Publications
We develop a quantitative theory of business cycles with coordination failures. Because of demand complementarities and increasing returns, firms seek to coordinate production and multiple equilibria arise. We use a global game approach to discipline equilibrium selection and show that the unique dynamic equilibrium exhibits multiple steady states. Coordination on high production may fail after a large transitory shock, pushing the economy in a quasi-permanent recession. Our calibrated model rationalizes various features of the 2007-2009 recession and its recovery. Government spending, while generally harmful, can increase welfare when the economy is transitioning between steady states. Other policy instruments are preferable to fix miscoordination.
This paper explores whether rational herding can generate endogenous aggregate fluctuations. We embed a tractable model of rational herding into a business cycle framework. In the model, technological innovations arrive with unknown qualities, and agents have dispersed information about how productive the technology really is. Rational investors decide whether to invest based on their private information and the investment behavior of others. Herd-driven boom-bust cycles arise endogenously in this environment when the technology is unproductive but investors' initial information is unusually optimistic. Their overoptimism leads to high investment rates, which investors mistakenly attribute to good fundamentals, leading to a self-reinforcing pattern of higher optimism and higher investment until the economy reaches a peak, followed by a crash when agents ultimately realize their mistake. We calibrate the model to the U.S. economy and show that it can explain boom-and-bust cycles in line with episodes like the dot-com bubble of the 1990s.

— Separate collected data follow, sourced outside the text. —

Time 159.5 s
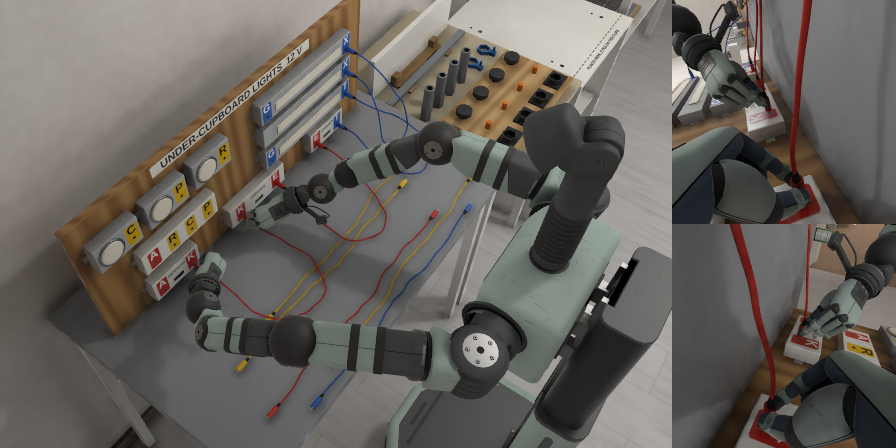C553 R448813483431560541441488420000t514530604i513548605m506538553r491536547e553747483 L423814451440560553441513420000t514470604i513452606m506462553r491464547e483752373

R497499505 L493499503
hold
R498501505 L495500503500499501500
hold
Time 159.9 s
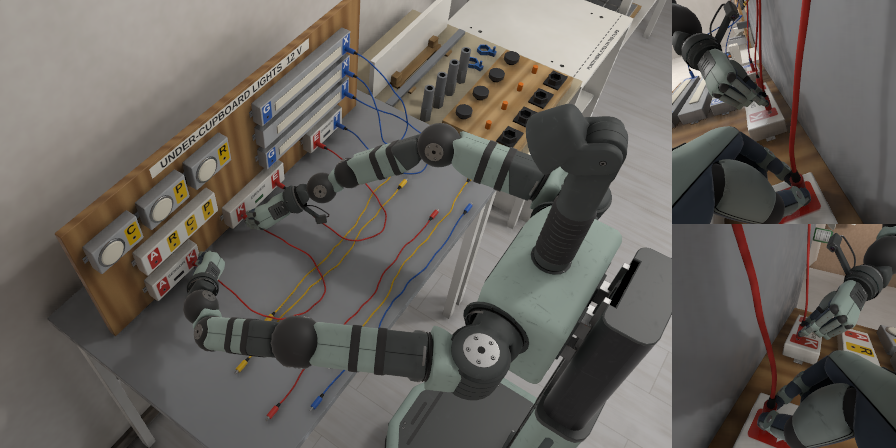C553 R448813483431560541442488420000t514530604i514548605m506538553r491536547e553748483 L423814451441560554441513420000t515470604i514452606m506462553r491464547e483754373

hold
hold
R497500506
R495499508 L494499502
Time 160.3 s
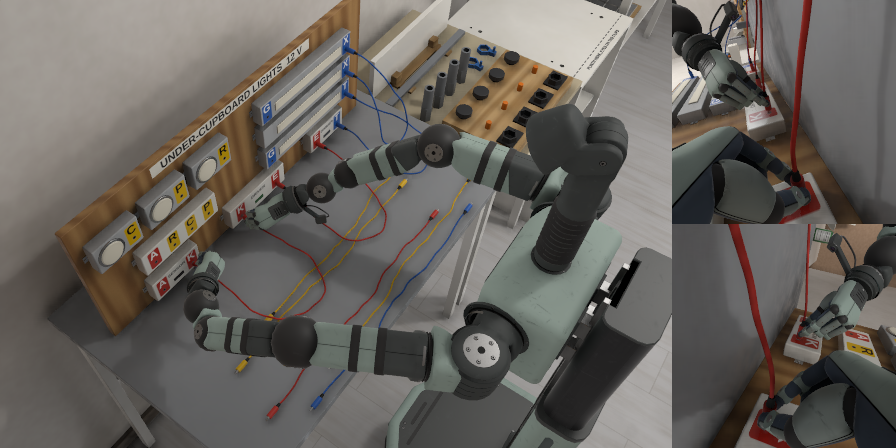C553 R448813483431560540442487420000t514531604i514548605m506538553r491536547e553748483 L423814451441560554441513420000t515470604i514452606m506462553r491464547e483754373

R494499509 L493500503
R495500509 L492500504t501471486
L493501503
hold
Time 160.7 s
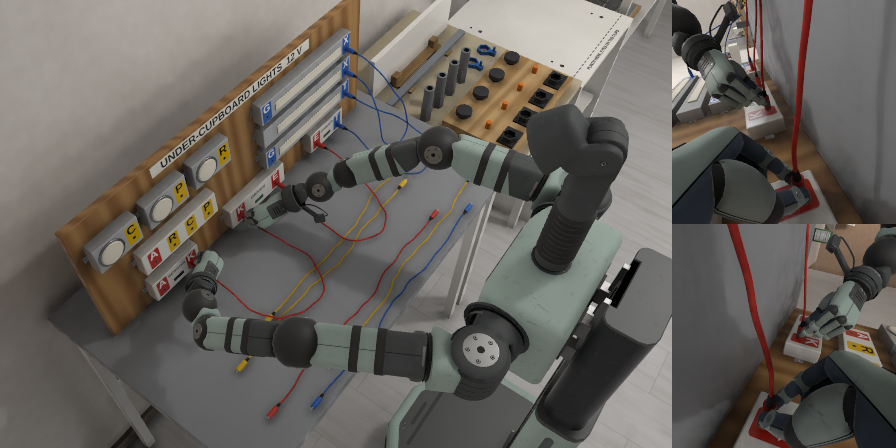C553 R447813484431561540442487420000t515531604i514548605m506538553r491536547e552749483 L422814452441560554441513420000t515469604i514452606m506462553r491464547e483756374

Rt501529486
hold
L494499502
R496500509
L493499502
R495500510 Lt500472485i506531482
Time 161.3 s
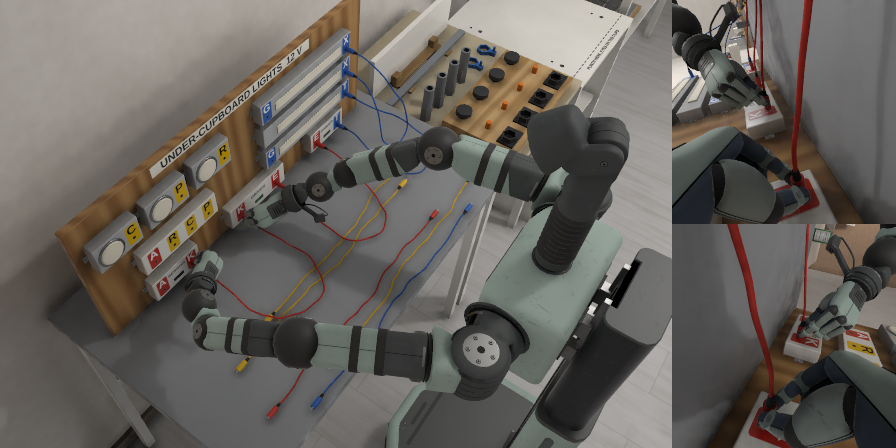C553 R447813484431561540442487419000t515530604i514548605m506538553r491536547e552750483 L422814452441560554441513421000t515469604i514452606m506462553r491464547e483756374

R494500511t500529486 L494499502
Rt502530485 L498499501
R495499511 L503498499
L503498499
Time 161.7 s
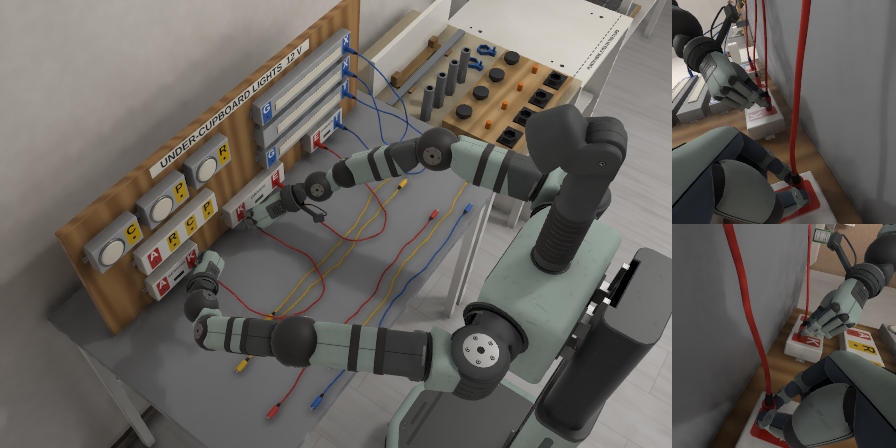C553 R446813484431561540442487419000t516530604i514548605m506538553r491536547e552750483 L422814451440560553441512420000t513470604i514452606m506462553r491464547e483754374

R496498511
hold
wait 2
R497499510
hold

We study optimal dynamic lockdowns against Covid-19 within a commuting network. Our framework integrates canonical spatial epidemiology and trade models, and is applied to cities with varying initial viral spread: Seoul, Daegu and NYC-Metro. Spatial lockdowns achieve substantially smaller income losses than uniform lockdowns. In NYM and Daegu—with large initial shocks—the optimal lockdown restricts inflows to central districts before gradual relaxation, while in Seoul it imposes low temporal but large spatial variation. Actual commuting reductions were too weak in central locations in Daegu and NYM, and too strong across Seoul.

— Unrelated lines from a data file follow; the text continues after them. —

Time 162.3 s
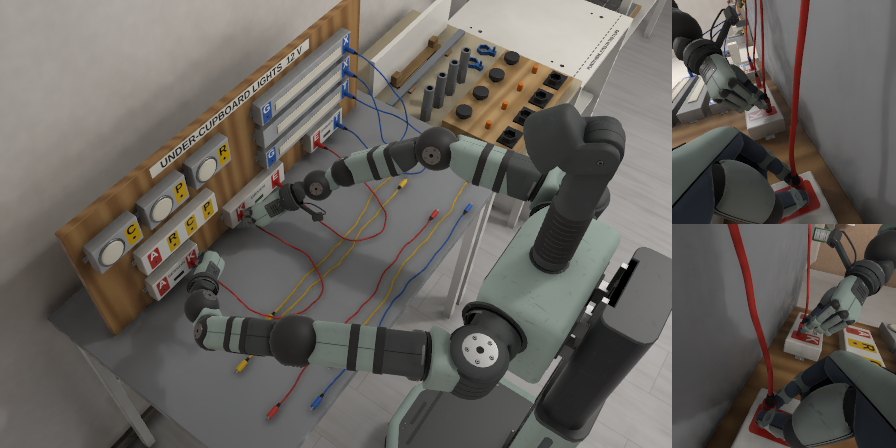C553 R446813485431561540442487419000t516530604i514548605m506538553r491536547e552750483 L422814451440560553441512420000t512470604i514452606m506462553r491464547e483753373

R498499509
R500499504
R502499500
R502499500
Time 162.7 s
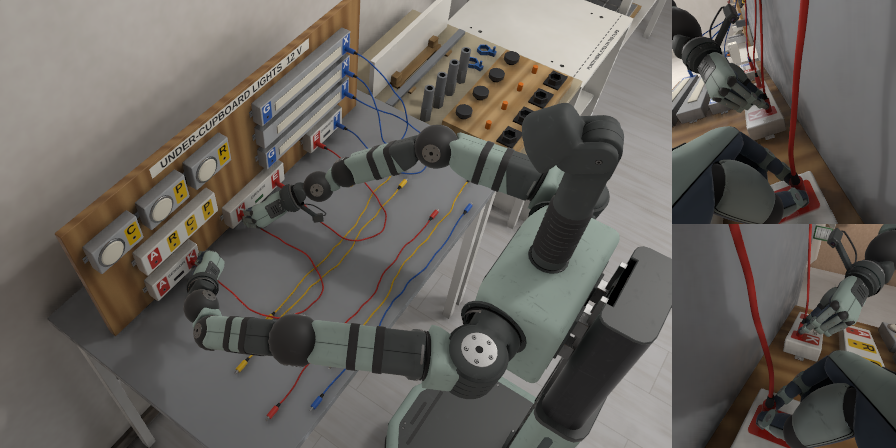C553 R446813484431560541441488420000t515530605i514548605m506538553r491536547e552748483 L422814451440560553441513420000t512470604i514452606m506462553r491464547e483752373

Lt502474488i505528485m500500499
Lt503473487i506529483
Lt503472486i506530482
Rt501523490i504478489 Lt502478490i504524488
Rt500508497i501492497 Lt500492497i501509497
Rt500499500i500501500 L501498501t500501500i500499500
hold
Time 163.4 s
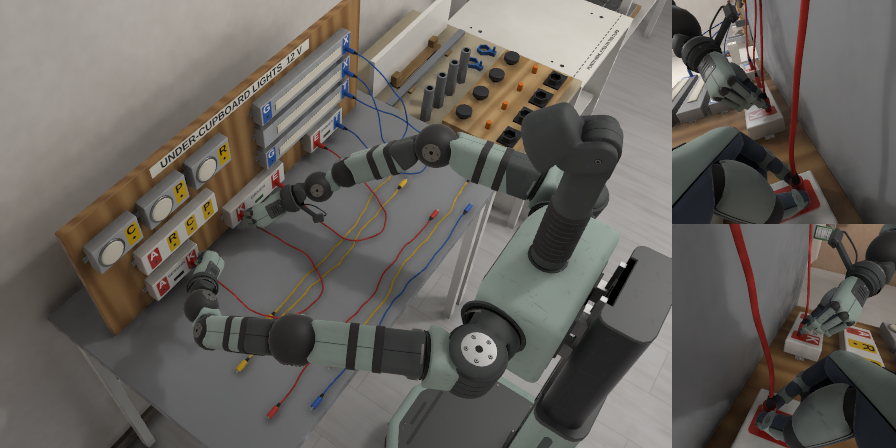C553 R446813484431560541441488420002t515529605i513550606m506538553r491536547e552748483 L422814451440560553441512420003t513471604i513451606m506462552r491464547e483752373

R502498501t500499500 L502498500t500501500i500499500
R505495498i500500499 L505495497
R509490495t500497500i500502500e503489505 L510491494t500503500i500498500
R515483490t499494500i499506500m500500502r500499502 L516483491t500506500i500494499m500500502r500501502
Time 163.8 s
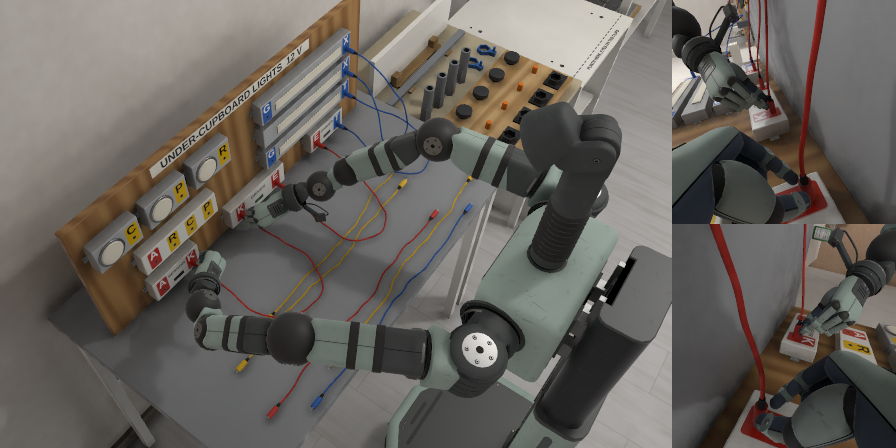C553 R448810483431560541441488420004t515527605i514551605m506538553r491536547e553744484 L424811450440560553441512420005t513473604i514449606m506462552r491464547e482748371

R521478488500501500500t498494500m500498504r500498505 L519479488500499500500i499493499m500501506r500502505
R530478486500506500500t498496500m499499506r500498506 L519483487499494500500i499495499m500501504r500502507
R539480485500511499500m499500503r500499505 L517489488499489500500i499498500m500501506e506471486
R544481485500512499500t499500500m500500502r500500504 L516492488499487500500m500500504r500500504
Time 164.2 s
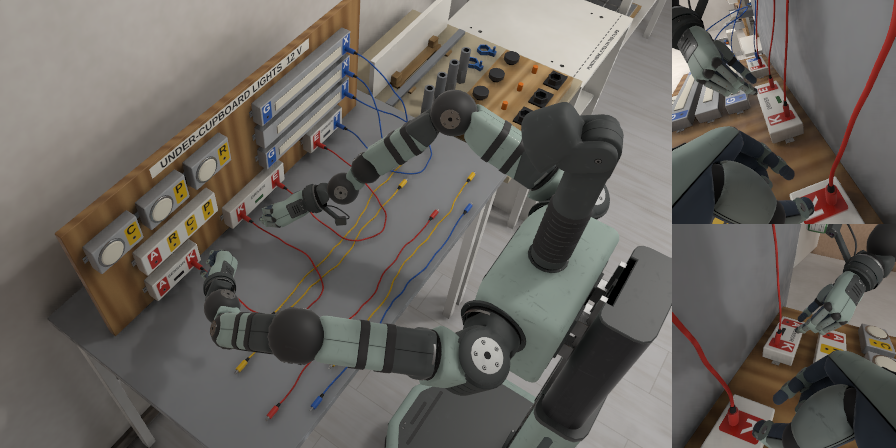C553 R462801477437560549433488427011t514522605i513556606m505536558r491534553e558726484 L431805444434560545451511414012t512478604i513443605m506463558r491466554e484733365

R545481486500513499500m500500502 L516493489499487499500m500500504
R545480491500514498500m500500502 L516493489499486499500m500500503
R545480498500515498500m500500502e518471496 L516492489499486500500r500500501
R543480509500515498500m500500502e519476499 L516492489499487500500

Supplementary material: replication package, Vox column.
"Optimal Transport Networks in Spatial Equilibrium" Paper Slides Matlab Toolbox (joint with Pablo Fajgelbaum), July 2020, Econometrica, Vol.88, No.4, pages 1411-1452
We study optimal transport networks in spatial equilibrium. We develop a framework consisting of a neoclassical trade model with labor mobility in which locations are arranged on a graph. Goods must be shipped through linked locations, and transport costs depend on congestion and on the infrastructure in each link, giving rise to an optimal transport problem in general equilibrium. The optimal transport network is the solution to a social planner's problem of building infrastructure in each link. We provide conditions such that this problem is globally convex, guaranteeing its numerical tractability. We also study cases with increasing returns to transport technologies in which global convexity fails. We apply the framework to assess optimal investments and inefficiencies in observed road networks in European countries.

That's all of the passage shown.